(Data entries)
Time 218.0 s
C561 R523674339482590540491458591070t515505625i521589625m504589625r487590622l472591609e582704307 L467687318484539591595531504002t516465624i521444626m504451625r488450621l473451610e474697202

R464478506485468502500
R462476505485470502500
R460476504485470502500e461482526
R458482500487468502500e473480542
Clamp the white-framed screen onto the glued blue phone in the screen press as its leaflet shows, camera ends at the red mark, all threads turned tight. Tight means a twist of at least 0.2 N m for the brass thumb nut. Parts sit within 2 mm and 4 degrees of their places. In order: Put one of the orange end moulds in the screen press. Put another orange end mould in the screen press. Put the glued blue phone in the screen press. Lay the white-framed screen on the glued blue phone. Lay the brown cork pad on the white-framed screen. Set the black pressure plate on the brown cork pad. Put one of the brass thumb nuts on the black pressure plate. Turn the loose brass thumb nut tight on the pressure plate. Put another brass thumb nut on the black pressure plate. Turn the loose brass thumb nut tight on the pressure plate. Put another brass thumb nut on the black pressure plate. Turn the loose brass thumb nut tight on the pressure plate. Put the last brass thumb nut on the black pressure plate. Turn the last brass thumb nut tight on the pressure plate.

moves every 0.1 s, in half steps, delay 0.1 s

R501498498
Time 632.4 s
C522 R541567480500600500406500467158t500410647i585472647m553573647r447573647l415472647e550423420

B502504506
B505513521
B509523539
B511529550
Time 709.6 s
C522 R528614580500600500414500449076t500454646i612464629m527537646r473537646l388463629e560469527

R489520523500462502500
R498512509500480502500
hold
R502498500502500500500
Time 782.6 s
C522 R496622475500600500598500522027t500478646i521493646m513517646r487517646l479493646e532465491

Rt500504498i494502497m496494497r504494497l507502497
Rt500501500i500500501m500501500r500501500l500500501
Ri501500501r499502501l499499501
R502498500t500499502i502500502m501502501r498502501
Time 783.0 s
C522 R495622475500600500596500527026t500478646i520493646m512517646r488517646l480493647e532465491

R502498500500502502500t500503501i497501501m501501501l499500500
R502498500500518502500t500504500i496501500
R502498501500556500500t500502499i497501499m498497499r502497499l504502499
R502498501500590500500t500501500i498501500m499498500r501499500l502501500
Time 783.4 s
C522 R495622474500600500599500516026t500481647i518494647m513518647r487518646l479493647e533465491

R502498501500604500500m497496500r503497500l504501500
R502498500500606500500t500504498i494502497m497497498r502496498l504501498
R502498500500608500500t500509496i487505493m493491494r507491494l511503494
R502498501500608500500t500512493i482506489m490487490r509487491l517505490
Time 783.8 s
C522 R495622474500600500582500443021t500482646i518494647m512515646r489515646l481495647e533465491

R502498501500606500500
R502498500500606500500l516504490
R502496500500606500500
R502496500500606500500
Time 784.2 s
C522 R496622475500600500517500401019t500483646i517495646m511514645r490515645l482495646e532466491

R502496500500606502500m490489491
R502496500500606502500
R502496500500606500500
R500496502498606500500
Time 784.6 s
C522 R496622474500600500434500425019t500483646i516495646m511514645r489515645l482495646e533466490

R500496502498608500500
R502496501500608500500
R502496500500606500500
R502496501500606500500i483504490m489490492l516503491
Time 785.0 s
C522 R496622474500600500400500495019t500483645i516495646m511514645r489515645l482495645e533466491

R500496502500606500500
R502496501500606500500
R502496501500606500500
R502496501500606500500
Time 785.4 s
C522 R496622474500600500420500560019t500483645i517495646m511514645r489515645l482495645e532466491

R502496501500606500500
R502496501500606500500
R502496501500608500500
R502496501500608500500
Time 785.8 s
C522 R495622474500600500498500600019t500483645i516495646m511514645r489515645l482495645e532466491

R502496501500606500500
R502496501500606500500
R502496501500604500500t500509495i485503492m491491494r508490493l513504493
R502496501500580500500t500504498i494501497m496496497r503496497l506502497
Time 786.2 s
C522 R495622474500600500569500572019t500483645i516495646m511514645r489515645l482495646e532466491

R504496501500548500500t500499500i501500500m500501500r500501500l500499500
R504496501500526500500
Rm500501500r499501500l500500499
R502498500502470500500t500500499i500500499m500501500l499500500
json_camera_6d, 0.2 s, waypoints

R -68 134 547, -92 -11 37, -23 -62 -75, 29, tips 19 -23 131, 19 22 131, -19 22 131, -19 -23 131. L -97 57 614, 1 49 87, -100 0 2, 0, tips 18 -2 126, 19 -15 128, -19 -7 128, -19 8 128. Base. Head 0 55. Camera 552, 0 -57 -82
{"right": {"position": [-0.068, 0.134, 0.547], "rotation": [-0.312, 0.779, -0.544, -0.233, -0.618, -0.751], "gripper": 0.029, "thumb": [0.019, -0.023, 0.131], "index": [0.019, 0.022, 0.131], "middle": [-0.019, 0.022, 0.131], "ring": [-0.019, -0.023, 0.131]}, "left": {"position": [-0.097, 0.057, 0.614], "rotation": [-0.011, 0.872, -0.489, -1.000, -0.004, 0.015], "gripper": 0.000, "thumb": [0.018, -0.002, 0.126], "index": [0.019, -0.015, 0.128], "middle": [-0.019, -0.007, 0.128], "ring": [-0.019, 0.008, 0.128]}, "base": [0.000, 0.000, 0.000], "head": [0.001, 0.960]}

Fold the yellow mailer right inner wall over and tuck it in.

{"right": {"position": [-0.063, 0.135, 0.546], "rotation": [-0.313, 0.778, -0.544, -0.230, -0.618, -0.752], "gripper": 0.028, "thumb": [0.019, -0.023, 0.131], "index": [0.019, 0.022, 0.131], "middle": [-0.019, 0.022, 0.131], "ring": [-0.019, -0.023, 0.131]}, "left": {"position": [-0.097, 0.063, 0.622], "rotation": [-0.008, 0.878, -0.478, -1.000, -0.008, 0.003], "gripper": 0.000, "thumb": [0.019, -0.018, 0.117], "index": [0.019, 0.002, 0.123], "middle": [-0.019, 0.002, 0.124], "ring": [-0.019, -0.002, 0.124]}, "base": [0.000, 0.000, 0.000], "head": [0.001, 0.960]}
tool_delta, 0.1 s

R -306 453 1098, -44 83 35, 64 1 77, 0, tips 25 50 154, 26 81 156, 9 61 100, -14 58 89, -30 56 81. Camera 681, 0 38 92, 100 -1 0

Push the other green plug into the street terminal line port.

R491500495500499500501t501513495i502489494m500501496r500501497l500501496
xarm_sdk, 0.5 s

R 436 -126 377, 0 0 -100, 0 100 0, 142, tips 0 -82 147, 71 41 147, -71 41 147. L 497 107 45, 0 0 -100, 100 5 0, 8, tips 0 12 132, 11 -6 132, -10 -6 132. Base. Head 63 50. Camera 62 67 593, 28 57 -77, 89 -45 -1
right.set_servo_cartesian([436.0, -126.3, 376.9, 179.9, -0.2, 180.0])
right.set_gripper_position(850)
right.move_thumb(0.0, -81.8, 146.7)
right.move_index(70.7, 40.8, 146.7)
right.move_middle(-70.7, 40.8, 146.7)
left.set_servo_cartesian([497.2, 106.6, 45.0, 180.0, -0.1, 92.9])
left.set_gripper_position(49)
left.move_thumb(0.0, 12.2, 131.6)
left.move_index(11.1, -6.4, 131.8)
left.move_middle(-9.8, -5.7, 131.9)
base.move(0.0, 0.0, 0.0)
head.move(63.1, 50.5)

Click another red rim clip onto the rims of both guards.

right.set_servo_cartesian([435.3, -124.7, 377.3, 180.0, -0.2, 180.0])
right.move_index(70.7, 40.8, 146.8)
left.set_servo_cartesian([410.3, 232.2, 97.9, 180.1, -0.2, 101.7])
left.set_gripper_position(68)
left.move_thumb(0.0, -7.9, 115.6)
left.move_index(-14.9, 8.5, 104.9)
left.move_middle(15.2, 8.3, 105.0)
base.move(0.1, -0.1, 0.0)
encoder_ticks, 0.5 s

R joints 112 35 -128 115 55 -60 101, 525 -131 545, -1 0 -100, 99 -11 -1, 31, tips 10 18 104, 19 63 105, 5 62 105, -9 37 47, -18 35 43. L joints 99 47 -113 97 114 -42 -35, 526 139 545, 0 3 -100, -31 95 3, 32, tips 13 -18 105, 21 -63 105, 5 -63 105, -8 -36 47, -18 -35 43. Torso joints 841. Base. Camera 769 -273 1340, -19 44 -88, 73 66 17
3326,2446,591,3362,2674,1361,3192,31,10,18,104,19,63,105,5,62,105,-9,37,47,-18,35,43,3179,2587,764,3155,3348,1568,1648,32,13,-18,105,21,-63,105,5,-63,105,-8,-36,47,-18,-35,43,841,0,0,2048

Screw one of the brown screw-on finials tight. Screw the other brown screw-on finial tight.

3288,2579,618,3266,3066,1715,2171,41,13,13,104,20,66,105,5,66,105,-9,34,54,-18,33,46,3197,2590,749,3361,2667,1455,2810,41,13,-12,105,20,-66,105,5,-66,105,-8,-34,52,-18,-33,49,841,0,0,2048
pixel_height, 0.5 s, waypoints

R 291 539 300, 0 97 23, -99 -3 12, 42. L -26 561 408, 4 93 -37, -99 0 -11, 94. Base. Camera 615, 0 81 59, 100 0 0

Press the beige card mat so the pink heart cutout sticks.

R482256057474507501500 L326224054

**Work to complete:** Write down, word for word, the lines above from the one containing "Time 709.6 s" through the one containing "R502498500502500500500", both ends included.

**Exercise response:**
Time 709.6 s
C522 R528614580500600500414500449076t500454646i612464629m527537646r473537646l388463629e560469527

R489520523500462502500
R498512509500480502500
hold
R502498500502500500500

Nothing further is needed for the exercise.